Department of Medicine and Clinical Science, Okayama University Graduate School of Medicine, Dentistry, and Pharmaceutical Sciences, Okayama, Japan.
Clin J Am Soc Nephrol. 2011 Jun;6(6):1337-44. doi: 10.2215/CJN.10041110. Epub 2011 Apr 14.
There are still controversies whether peritoneal dialysis (PD) with icodextrin preserves residual renal and peritoneal membrane functions in patients with diabetes. However, there are no randomized controlled and long-term clinical trials in newly started PD patients with diabetic nephropathy.

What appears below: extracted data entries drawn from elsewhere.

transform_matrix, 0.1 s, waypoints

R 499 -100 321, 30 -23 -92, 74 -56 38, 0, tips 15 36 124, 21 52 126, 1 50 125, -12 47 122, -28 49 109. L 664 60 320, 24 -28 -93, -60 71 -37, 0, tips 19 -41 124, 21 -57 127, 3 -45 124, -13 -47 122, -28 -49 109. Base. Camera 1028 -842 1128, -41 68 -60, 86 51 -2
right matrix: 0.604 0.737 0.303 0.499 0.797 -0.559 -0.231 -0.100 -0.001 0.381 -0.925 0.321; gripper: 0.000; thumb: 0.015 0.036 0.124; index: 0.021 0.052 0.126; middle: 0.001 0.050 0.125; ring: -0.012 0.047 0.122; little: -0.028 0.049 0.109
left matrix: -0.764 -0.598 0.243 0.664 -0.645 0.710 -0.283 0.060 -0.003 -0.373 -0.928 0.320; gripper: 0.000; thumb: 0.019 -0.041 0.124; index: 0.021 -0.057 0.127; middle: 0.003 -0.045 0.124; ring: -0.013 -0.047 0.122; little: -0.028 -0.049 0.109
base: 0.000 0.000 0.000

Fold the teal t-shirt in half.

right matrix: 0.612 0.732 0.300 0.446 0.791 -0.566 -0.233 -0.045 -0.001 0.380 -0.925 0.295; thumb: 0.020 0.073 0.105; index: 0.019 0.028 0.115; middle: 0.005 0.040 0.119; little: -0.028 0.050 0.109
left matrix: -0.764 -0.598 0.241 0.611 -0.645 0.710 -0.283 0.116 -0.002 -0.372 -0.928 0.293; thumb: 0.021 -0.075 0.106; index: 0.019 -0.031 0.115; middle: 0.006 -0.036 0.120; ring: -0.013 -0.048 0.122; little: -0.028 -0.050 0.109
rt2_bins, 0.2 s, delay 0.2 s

DESIGN, SETTING, PARTICIPANTS, & MEASUREMENTS: Forty-one patients with diabetic nephropathy with ESRD were enrolled and randomly assigned to the glucose group (GLU) treated with 8 L of 1.5% or 2.5% glucose or an icodextrin group (ICO) treated with 1.5 or 2.0 L of 7.5% icodextrin-containing solutions. Technique failure, body fluid management, glucose and lipid metabolism, and residual renal and peritoneal functions and were evaluated over 2 years.

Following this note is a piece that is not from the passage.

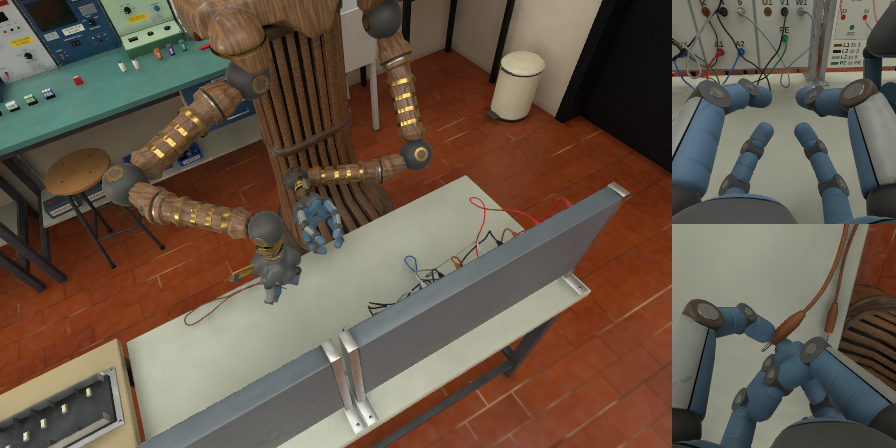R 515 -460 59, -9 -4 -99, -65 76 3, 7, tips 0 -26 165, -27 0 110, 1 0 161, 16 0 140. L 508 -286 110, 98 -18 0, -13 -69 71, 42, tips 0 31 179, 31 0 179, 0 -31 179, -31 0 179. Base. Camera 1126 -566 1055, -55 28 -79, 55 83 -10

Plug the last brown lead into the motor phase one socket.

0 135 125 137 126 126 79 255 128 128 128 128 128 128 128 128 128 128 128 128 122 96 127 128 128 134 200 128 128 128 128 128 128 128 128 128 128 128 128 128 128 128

The technique survival rate was 71.4% in ICO and 45.0% in GLU, with most of the technique failure due to volume overload. ICO showed significantly better cumulative technique survival. Net ultrafiltration volume was significantly higher in ICO throughout the study period. There were no beneficial effects of icodextrin on hemoglobin A1c, glycoalbumin, and lipid profile at 24 months. Urine volume and residual renal function declined faster in ICO, but there were no significant differences between the two groups. For peritoneal function, no differences were observed in dialysis-to-plasma creatinine ratios during the observation.
In PD therapy for diabetic nephropathy, the use of icodextrin-containing solutions has a beneficial effect on technique survival, but there are no apparent benefits or disadvantages in residual renal and peritoneal functions compared with conventional PD with glucose solution.

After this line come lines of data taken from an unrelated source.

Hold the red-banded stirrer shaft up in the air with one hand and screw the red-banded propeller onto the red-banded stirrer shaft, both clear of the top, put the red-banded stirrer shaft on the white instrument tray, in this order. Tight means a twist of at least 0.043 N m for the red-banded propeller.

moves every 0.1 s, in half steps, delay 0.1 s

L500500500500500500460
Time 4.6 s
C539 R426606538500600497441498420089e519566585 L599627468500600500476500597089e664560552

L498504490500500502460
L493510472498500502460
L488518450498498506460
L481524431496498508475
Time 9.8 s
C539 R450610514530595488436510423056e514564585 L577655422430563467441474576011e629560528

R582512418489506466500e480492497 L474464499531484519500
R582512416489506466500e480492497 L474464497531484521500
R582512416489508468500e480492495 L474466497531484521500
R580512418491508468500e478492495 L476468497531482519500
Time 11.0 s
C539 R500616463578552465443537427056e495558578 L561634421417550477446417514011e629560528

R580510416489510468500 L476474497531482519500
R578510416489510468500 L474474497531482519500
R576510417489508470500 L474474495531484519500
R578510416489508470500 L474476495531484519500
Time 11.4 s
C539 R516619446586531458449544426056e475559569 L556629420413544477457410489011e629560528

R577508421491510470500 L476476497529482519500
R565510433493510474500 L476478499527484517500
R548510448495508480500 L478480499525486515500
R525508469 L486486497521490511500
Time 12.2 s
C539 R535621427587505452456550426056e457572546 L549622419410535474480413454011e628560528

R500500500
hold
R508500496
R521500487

关于使用艾考糊精的腹膜透析(PD)是否能保留糖尿病患者的残余肾功能和腹膜功能仍存在争议。然而,对于新开始 PD 的糖尿病肾病患者,目前还没有随机对照和长期临床试验。
设计、地点、参与者和测量:共纳入 41 例终末期肾病伴糖尿病肾病患者,随机分为葡萄糖组(GLU),给予 8 L 1.5%或 2.5%葡萄糖;艾考糊精组(ICO),给予 1.5 或 2.0 L 7.5%艾考糊精溶液。评估 2 年内技术失败、体液管理、糖脂代谢以及残余肾功能和腹膜功能。
ICO 组技术生存率为 71.4%,GLU 组为 45.0%,技术失败的主要原因是容量超负荷。ICO 显示出明显更好的累积技术生存率。整个研究期间,ICO 的净超滤量显著更高。在 24 个月时,艾考糊精对糖化血红蛋白、糖基化白蛋白和血脂谱没有有益影响。ICO 组的尿量和残余肾功能下降更快,但两组间无显著差异。对于腹膜功能,观察期间透析液与血浆肌酐比值无差异。
在 PD 治疗糖尿病肾病中,使用含艾考糊精的溶液对技术生存率有有益影响,但与葡萄糖溶液相比,残余肾功能和腹膜功能无明显优势或劣势。